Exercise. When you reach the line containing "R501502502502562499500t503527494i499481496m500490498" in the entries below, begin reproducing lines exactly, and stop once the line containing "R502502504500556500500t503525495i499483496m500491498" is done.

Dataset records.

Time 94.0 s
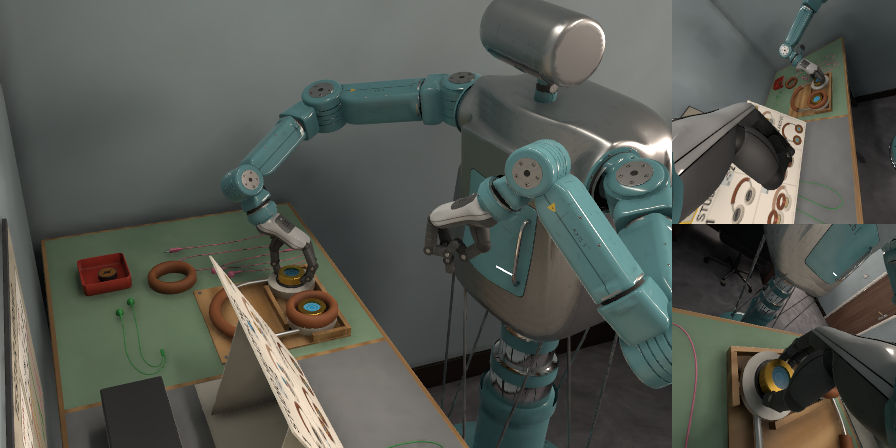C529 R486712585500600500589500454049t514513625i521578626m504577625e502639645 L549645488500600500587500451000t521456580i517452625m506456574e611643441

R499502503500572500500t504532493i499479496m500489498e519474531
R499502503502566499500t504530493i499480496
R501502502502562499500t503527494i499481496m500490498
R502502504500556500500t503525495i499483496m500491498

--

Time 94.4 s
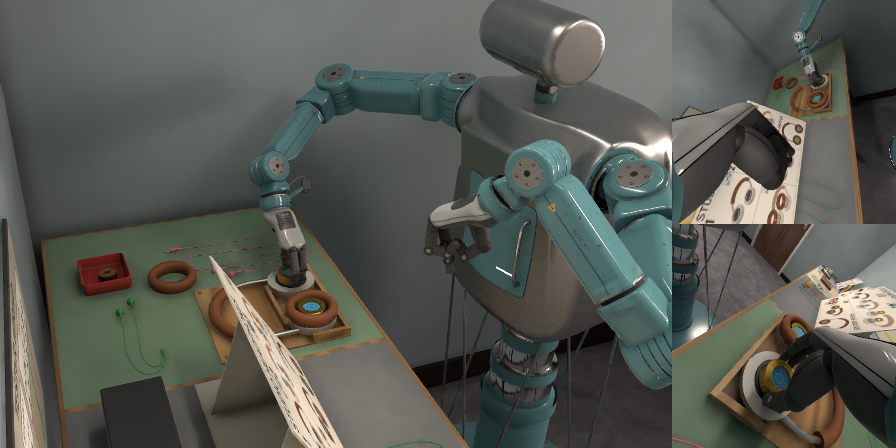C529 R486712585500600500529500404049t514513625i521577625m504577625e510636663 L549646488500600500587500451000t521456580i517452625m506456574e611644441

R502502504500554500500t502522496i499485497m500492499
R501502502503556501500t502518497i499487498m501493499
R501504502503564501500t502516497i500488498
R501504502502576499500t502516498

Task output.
R501502502502562499500t503527494i499481496m500490498
R502502504500556500500t503525495i499483496m500491498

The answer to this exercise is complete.